Alta do diesel reduz tempo de retorno e abre mercados para fabricantes de veículos pesados

Foto: Pexels-Xavier Altimiras

A China exportou 16.823 caminhões elétricos pesados no período analisado, volume superior ao registrado um ano antes. Metade seguiu para países do Sul e Sudeste da Ásia, regiões onde o aumento do custo do diesel modificou o cálculo econômico realizado por transportadores antes da compra.

A diferença aparece principalmente no custo operacional. Um caminhão elétrico exige investimento inicial superior ao de um modelo a diesel, mas pode compensar parte da diferença durante a utilização quando energia, manutenção e quilometragem produzem economia suficiente para reduzir o prazo necessário ao retorno financeiro.

A fabricante Sany estima que compradores de determinados mercados precisavam anteriormente de cerca de 28 meses para recuperar a diferença de investimento. Com o combustível mais caro, esse intervalo caiu para aproximadamente 18 meses, alterando a análise feita pelas empresas responsáveis pelas frotas.

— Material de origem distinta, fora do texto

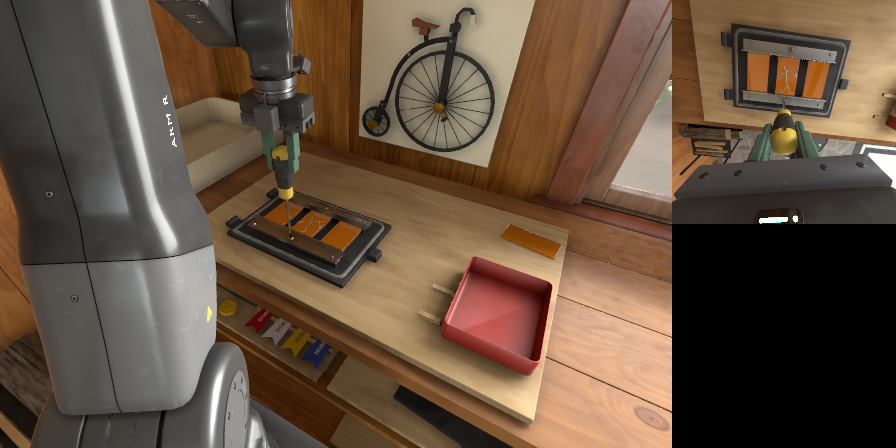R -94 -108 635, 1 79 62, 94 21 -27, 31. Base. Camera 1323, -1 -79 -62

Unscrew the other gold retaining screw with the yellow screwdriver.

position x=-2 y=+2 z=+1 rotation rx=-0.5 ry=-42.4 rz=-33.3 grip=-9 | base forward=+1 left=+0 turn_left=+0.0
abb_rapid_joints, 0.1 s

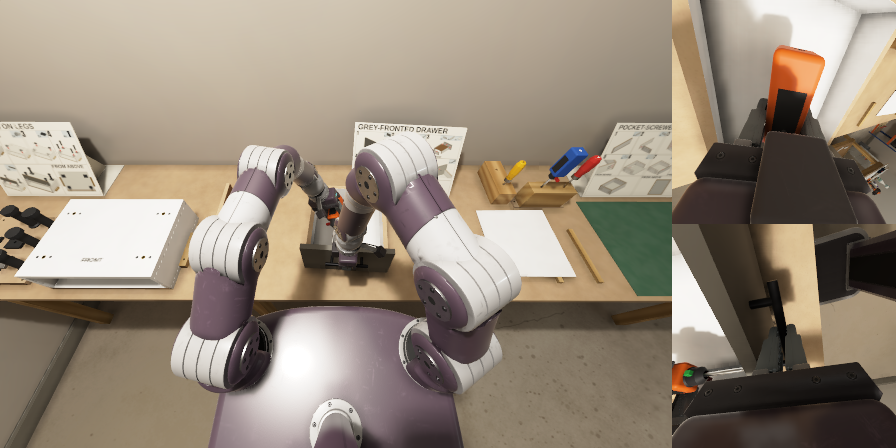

A infraestrutura continua sendo um obstáculo. Caminhões pesados utilizam baterias maiores e exigem pontos de recarga capazes de fornecer grande quantidade de energia. Para enfrentar essa limitação, fabricantes passaram a oferecer também sistemas de geração, armazenamento e carregamento destinados aos clientes que incorporam os veículos.

Caminhões elétricos chineses aceleram exportações na Ásia

A China já possui experiência interna em escala. Caminhões elétricos passaram de participação praticamente inexistente em 2021 para cerca de 30% das vendas do segmento no país, criando volume para fabricantes, fornecedores de baterias e empresas de infraestrutura desenvolverem soluções destinadas posteriormente aos mercados externos.

A América Latina aparece entre as regiões observadas pelas fabricantes chinesas. Para o Brasil, a adoção dependeria de energia, infraestrutura, tipo de operação e custo de aquisição, especialmente em rotas de longa distância, nas quais autonomia e tempo de recarga possuem peso superior ao encontrado em entregas urbanas.

O aumento das exportações demonstra como alterações no preço do combustível podem acelerar mudanças tecnológicas. A eletrificação dos caminhões não depende apenas das metas ambientais, pois transportadores calculam retorno, produtividade e disponibilidade antes de substituir veículos que permanecem anos trabalhando e precisam gerar receita diariamente.